I found myself pulling the quack-grass out of the area closest to the back porch. I don’t currently have a working lawnmower and I have not had a chance to get over to Frank who told me’d fix me up with something. I’d like to put a patio area out there. A tick-free zone, where you could sit and have coffee in the morning, or sit with a neighbour and chat. I laid a few stones just to get a feel for how it would look and what would be required. I have a plan, I tell you. I started to raise the grade around the house and put gravel in as I don’t have eavestroughs, and the area around the house has sunk because the water runs straight off the roof beside the foundation. I have about half of the house done so far. I moved the laundry line from the back porch to the side of the house between the the barn and the pantry side. I’d like to put a door from the pantry to outside as it will make collecting eggs from the chickens so much easier. Of course, I don’t have chickens yet, so this is not an issue for the time being.

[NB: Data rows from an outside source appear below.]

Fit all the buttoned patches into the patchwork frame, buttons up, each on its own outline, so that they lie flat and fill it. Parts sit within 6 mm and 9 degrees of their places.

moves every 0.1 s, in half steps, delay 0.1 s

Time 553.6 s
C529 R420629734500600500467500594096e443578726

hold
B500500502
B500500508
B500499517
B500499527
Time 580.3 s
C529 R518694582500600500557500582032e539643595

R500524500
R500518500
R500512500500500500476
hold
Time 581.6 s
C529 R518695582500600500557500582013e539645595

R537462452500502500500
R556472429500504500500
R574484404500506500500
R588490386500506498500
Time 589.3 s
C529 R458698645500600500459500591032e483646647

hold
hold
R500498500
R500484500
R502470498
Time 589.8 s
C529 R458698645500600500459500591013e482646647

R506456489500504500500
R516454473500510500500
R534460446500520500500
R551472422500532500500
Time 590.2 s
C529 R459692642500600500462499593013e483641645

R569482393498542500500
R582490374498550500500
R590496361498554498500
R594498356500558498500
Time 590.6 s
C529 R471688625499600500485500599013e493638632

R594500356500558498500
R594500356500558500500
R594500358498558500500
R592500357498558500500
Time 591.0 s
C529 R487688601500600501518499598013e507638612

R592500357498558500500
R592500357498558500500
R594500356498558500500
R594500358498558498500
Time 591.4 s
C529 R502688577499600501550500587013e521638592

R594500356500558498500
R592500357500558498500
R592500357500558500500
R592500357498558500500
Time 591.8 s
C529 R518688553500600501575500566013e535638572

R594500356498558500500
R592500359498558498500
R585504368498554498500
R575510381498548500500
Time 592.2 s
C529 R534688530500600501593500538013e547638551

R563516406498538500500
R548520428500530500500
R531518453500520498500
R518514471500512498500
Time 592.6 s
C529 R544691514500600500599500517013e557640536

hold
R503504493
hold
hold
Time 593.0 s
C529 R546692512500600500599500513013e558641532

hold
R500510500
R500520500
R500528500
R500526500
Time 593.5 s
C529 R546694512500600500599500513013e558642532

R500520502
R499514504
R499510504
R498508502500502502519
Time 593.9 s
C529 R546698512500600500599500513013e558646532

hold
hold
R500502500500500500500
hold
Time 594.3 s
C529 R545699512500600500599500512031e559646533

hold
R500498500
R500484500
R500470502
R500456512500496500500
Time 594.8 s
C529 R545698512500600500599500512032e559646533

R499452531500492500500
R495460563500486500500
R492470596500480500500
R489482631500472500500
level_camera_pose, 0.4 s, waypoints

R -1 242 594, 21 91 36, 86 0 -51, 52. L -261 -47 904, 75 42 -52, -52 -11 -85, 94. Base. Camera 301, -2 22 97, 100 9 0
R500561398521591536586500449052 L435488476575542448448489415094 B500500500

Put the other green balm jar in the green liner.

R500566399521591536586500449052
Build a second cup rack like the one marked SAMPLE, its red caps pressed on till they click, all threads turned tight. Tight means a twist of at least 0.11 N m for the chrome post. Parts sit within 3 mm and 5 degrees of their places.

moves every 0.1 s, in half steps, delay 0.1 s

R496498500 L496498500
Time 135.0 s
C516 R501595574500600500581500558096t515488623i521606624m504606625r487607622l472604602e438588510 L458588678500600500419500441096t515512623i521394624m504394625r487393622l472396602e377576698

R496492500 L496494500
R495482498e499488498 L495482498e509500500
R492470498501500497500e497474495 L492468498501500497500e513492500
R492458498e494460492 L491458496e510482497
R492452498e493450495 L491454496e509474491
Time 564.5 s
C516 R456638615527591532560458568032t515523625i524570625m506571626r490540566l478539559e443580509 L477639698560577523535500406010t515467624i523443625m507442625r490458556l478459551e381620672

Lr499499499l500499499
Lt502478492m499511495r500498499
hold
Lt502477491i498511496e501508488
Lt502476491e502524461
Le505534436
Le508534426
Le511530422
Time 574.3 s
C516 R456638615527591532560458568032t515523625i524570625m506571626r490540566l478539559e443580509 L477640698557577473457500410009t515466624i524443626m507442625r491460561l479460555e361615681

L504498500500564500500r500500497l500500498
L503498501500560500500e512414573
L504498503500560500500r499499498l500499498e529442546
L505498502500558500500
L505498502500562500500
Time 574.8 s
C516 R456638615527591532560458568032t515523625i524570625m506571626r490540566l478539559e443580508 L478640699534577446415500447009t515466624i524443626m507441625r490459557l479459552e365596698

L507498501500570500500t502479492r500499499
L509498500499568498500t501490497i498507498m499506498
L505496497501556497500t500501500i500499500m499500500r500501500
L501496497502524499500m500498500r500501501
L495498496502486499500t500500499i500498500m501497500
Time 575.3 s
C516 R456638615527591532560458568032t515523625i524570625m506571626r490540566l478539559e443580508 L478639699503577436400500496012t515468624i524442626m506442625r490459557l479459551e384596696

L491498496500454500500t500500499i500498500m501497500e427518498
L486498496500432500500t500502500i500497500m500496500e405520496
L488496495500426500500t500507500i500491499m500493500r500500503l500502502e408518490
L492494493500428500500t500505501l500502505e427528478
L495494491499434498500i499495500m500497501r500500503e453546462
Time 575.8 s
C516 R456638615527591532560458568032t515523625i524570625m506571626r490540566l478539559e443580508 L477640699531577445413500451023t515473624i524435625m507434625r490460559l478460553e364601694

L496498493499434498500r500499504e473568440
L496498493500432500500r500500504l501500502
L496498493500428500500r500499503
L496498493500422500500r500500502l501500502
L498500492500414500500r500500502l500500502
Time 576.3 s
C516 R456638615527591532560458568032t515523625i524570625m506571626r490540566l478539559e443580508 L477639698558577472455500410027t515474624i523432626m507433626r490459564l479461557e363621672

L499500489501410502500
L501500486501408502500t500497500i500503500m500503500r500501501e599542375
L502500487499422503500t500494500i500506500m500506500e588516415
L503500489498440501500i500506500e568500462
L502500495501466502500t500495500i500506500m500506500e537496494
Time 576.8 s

This summer, I will get the storm windows off of downstairs and reglaze and seal around the old wood double-hung windows, and give them a paint job. There are twenty windows to work on downstairs. Eight more upstairs. 

The black flies and mosquitoes have started to emerge. I was giving plants to a gentleman for his wife and as we spoke, I saw his head was encircled by flying things. They came to me as I walked through the field and into the wooded area in front of my house. I am so drawn to that area. It is the most beautiful view from my front windows, and so inviting to walk into and disappear. I want that view to never change except with the seasons. In the fall the larches were bright yellow well into November. Now, in the spring, the colours are deep yellow green, rusty purple reds and golden oranges. Now, there are trees blooming, a beautiful fragrant apple blossoms on the tree at the edge of the woods. I stood for a couple of minutes, a branch pulled to my nose, breathing in the sweetness (and probably the pollen) until the mosquitoes found me and forced me to move on. I wonder if this is why I have no allergies. There is a picture of me at a year old and my face is buried in a rose. My daughter says I might as well stick them right up my nose, I breathe flowers in so deeply. 

Out the front door (just look at those floors!)

I want so much to plant, but until that deer fence goes up, there will be no planting anything. I will have that fence up before the end of May, no matter what.